In 1846 President James Polk announced that Mexican troops
had fired on American soldiers on American soil, and he
took the country to a war that eventually gained it
California, New Mexico and Arizona. Was the disputed soil
ours? Probably not. Did Polk distort the information he
had? Almost certainly. He wanted the territory, and he
needed a war to get it.
A first-term representative warned that if you "allow the
president to invade a neighboring nation whenever he shall
deem it necessary to repel an invasion . . . you allow him
to make war at pleasure." For these words, Abraham Lincoln
received the usual reward of political courage: he
forfeited any chance of a return to Congress and was
retired to private life for more than a decade. (Although
he would do quite well after that.)
Our current dispute over the intelligence that led to the
invasion of Iraq seems to be yet another illustration of
this eternal principle: presidents and other decision
makers usually get the intelligence they want. This doesn't
mean that intelligence reports should be ignored, but that
they must be viewed with skepticism. And in my years in
government service, I had the misfortune to see desire win
out over skepticism too many times.
In 1961, when I was 28 and fresh to the Kennedy White House
from the campaign trail, I climbed to the upper reaches of
the State Department for a high-level meeting to discuss
the planned invasion of Cuba at the Bay of Pigs. Almost
every top official involved in the operation, except for
the president, was there. Richard Bissell, a legendary
figure of cold war intelligence, the man responsible for
the U-2 spy plane, assured us that once the American-backed
rebels had established themselves, the Cuban people would
rise up against Castro. Rather tentatively, I asked Bissell
how we had reached this conclusion. He calmly turned to the
general sitting beside him and said, rather casually, "We
have an N.I.E. on that, don't we?" referring to a
classified National Intelligence Estimate. The general
nodded.
In fact, no such intelligence estimate existed.

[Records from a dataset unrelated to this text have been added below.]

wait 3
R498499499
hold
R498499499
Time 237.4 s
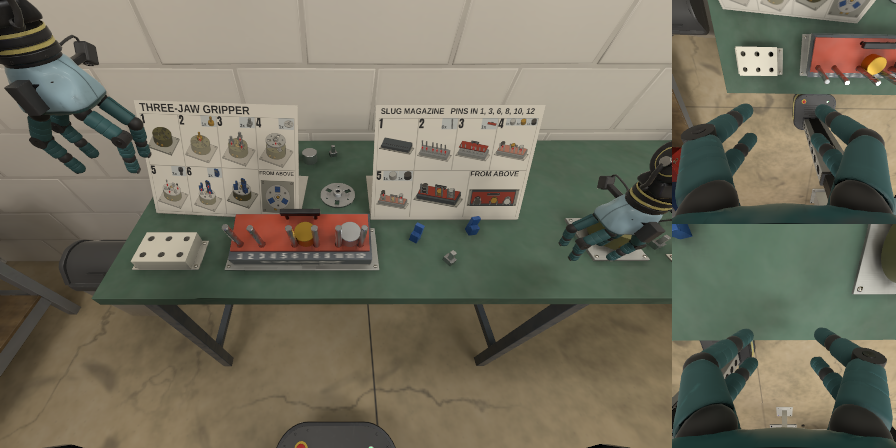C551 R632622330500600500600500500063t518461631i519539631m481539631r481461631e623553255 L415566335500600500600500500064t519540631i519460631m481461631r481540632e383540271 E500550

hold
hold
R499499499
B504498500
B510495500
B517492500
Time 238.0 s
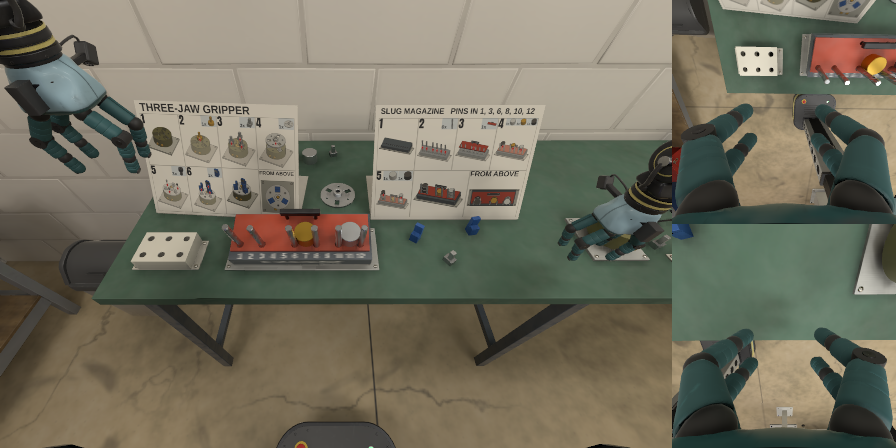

But
Bissell's primary interest in intelligence data was that it
help him get presidential approval of an operation to which
he had devoted so much energy. Perhaps, having received so
many assurances from Cuban exiles, he truly believed the
claim. But he was wrong and John F. Kennedy was wrong to
trust him - and the disaster that unfolded on the Cuban
shore in April was the result.
To his credit, President Kennedy learned from the debacle.
He reorganized his intelligence apparatus and brought
advisers whose instincts and moral compasses he trusted -
including his brother Bobby - into the inner circle of
foreign policy deliberation. Most important, the lesson
that intelligence and military advisers had to be
thoroughly challenged guided Kennedy as he later steered
the country through the Cuban missile crisis.
Unfortunately, this lesson was largely lost on the next
administration. In 1965, the duly elected but deposed
president of the Dominican Republic, Juan Bosch, was
leading a revolution against the military cabal that had
displaced him. A panicky telegram from our ambassador
detailing (largely imaginary) horrors in Santo Domingo's
streets led Lyndon B. Johnson to send in the Marines.
With our troops already in the air, Johnson called a White
House meeting to explain the decision he had already made.
Gathered in the Cabinet Room, we were told by William
Raborn, the incoming head of the C.I.A., that Communists
had infiltrated, perhaps even dominated, the Bosch
insurgency. That belief, not any supposed bloodshed, was of
course the real reason for Johnson's intervention.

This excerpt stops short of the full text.